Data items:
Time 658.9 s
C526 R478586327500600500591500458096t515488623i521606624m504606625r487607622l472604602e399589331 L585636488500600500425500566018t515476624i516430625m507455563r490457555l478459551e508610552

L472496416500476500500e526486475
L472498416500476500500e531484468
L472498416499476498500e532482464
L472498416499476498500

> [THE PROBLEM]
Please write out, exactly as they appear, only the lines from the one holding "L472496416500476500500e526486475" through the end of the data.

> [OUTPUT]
L472496416500476500500e526486475
L472498416500476500500e531484468
L472498416499476498500e532482464
L472498416499476498500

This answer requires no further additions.